Study of the Relationship between Different Types of Capital (Economic, Social and Cultural) and Social Indifference (Case Study: Young People Aged 18-29 in Sanandaj)

Authors

1 Associate Professor of sociology, Payamnoor University

2 Assistant Professor, Department of Sociology, Faculty of Humanities, Islamic Azad University, Babol Branch

10.22034/ssyj.2020.674155

Abstract

Social indifference is in fact a sign of the failure of the processes of cohesion and integration in the connection of individuals with society.
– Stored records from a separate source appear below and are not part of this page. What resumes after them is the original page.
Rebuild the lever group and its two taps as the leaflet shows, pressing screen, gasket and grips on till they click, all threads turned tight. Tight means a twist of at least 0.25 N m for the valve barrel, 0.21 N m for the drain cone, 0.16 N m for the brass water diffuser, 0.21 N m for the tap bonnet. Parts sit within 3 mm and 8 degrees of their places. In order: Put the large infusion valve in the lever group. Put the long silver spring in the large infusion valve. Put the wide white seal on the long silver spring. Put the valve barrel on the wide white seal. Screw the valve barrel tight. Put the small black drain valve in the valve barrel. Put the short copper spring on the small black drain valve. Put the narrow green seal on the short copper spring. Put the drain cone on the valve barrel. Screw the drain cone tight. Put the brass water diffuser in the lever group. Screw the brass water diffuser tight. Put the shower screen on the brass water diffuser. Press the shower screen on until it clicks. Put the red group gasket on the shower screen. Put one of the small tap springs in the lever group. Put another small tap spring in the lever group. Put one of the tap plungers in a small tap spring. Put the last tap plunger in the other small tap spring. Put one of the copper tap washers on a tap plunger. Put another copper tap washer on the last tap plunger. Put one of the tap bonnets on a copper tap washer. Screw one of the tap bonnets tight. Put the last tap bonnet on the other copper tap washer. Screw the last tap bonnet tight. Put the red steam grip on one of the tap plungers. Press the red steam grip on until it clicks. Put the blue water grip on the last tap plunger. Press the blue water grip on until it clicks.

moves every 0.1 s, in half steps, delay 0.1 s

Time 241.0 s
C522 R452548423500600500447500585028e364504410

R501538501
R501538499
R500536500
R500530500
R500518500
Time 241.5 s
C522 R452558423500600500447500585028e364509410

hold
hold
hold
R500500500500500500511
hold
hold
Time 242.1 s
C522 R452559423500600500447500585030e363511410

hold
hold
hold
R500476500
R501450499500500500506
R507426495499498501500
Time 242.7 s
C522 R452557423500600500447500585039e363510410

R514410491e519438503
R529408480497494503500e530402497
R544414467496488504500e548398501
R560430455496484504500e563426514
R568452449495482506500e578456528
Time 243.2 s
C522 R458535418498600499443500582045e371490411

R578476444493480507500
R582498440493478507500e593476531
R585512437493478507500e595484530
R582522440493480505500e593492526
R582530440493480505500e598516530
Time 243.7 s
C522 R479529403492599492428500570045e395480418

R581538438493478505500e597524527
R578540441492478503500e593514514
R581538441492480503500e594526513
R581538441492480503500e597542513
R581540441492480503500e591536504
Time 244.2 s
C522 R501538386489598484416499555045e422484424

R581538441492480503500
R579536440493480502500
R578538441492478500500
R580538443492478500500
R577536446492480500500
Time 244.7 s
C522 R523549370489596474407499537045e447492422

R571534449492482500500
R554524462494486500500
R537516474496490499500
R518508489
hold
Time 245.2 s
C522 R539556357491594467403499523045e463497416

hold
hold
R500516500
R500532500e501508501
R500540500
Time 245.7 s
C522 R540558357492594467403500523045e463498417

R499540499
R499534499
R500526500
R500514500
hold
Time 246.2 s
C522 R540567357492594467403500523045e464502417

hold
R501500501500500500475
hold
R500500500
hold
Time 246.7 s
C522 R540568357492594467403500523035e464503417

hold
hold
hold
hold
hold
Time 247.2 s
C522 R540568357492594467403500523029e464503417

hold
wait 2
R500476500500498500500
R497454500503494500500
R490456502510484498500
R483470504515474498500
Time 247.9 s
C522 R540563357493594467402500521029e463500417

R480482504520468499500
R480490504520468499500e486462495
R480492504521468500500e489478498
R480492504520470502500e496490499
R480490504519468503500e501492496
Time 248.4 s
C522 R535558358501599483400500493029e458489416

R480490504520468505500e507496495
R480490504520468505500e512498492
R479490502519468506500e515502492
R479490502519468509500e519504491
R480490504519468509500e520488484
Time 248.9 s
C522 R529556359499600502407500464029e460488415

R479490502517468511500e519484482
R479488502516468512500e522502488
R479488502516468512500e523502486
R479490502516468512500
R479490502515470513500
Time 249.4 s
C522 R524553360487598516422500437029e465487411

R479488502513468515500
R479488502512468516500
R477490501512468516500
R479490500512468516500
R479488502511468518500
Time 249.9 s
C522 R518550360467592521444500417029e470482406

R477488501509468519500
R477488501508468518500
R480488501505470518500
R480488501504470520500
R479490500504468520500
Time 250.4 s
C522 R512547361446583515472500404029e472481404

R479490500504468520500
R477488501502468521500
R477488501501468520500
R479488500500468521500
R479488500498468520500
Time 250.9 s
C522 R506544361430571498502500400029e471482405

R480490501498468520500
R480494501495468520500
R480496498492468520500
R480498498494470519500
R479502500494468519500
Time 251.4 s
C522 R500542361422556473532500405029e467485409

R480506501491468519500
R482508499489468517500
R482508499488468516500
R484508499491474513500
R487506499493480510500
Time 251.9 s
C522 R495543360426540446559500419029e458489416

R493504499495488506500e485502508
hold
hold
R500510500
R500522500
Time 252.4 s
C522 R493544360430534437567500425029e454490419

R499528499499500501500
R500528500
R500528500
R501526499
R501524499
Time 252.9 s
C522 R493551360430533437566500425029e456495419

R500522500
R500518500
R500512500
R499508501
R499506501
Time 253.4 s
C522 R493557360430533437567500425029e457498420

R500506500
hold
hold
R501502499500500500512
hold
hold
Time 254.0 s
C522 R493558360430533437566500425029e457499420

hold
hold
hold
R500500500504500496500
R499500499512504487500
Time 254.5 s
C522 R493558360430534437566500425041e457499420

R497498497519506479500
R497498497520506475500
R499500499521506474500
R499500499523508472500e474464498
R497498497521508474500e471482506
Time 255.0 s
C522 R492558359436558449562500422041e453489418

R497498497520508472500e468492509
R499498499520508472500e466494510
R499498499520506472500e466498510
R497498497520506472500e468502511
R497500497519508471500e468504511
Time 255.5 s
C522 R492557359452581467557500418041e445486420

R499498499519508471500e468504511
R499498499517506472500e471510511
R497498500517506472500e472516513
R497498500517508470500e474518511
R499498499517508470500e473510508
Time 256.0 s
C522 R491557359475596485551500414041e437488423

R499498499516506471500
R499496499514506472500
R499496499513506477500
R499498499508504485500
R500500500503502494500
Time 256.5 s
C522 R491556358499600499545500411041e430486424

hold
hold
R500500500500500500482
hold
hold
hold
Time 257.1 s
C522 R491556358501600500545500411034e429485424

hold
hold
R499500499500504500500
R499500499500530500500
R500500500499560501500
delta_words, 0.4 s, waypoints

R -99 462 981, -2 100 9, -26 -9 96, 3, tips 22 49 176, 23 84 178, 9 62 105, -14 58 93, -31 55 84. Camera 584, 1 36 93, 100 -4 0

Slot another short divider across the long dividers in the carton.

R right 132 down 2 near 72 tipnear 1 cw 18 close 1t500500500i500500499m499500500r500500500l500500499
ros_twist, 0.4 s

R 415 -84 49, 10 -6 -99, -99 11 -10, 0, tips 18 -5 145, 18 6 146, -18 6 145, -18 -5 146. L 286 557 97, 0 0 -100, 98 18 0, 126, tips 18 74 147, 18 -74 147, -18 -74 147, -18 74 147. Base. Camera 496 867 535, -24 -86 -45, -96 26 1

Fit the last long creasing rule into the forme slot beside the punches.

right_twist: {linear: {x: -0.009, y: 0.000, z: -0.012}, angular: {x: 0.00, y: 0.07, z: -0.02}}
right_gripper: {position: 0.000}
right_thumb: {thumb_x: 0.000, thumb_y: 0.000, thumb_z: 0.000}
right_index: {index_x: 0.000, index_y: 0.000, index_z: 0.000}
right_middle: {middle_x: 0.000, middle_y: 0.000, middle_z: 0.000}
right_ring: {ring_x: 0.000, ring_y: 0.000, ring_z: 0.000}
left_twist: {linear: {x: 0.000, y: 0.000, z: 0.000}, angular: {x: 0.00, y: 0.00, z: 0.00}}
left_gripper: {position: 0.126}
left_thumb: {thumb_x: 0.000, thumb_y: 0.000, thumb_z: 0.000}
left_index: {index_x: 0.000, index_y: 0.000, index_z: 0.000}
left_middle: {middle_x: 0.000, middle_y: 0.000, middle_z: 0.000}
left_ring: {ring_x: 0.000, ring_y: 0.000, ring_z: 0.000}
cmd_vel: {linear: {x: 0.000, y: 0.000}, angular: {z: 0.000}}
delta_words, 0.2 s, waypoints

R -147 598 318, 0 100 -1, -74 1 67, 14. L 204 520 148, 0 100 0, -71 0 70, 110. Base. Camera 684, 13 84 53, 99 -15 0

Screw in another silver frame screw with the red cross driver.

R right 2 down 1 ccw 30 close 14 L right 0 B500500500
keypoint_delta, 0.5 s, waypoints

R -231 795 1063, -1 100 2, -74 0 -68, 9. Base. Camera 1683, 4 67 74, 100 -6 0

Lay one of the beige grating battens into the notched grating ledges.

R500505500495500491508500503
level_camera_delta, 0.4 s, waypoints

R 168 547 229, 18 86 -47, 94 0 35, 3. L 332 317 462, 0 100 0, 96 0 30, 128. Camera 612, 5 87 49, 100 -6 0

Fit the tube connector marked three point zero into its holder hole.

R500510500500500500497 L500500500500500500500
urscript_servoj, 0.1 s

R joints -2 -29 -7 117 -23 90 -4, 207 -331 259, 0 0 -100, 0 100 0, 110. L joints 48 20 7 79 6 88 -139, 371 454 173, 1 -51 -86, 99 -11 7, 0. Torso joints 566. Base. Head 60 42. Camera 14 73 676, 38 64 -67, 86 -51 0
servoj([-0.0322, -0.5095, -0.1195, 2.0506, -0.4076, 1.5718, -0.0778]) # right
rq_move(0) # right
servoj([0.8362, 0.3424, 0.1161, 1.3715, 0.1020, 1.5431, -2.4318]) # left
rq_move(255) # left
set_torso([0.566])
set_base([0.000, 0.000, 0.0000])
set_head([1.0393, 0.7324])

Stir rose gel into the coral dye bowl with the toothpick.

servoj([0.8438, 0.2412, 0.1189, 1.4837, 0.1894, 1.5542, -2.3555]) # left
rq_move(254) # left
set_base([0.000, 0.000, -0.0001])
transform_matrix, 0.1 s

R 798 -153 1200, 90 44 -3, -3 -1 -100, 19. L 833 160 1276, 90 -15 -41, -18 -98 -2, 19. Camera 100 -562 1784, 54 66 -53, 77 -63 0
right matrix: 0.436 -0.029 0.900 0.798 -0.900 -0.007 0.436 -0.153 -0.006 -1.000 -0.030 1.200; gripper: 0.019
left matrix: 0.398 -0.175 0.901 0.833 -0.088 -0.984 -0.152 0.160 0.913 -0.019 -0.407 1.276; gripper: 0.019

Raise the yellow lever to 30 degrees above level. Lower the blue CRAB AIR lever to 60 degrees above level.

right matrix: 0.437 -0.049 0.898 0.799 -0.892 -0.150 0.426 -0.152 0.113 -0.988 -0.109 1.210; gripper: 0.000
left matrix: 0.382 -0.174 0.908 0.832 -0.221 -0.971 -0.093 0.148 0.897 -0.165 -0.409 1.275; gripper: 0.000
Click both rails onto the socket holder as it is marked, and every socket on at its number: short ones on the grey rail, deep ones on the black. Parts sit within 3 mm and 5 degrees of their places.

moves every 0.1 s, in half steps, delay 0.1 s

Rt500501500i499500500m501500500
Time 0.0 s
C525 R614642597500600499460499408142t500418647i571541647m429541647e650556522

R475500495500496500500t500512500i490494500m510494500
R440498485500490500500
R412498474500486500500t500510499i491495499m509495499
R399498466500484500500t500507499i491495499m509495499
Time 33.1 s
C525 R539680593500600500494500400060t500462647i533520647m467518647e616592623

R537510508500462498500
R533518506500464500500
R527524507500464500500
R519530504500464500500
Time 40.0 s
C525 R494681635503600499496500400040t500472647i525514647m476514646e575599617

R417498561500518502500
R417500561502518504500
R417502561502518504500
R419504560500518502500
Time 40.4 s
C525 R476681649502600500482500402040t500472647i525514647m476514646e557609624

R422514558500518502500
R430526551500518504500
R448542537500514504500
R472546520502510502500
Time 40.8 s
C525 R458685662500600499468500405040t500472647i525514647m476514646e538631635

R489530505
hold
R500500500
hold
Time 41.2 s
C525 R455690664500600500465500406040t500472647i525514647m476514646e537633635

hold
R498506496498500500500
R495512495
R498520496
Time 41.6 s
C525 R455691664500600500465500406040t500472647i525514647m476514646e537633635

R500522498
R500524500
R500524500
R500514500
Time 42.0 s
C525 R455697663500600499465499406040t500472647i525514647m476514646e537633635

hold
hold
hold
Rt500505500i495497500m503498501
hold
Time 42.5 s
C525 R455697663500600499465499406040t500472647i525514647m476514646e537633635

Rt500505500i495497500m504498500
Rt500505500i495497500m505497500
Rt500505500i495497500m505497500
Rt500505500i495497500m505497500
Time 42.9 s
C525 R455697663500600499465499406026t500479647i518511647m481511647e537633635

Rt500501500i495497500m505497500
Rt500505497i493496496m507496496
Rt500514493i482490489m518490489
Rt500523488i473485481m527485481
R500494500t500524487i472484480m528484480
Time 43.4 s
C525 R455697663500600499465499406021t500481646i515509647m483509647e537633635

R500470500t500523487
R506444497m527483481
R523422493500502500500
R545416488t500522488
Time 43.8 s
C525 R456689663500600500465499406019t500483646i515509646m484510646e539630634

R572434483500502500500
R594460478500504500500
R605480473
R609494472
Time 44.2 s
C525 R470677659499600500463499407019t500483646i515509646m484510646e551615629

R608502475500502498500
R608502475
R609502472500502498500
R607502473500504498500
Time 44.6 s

The severity and pervasiveness of social indifference will undoubtedly lead to social disintegration and, in a way, to underdevelopment. Accordingly, the importance of the study of social indifference in its adverse consequences on the path of development and the existence of a significant volume of this situation among young people will cause more concerns and concerns. In this regard, the present article is a sociological look at the study of the relationship between the existences of three types of capital between young people (economic, cultural and social) with social indifference.
The present research method was non-experimental descriptive correlation using survey technique. The statistical population of the study was young people aged 18-29 years in Sanandaj in 1398. The sample size was 374, which were studied based on multi-stage cluster sampling method.
The results of the hypothesis test show that there is a significant and inverse relationship between the existence of different types of capital and the degree of social indifference of young people. In other words, as the number of young people's three assets increases, so does their indifference. The most severe relationship was the existence of social capital (0.564). Also, the result of regression analysis shows that different types of capital explain about 38% of the variance of social indifference of the youth and in this model, the most important factor whose effect is more determinant than other factors is the variable of social capital that up to 52% explains the variations of the dependent variable.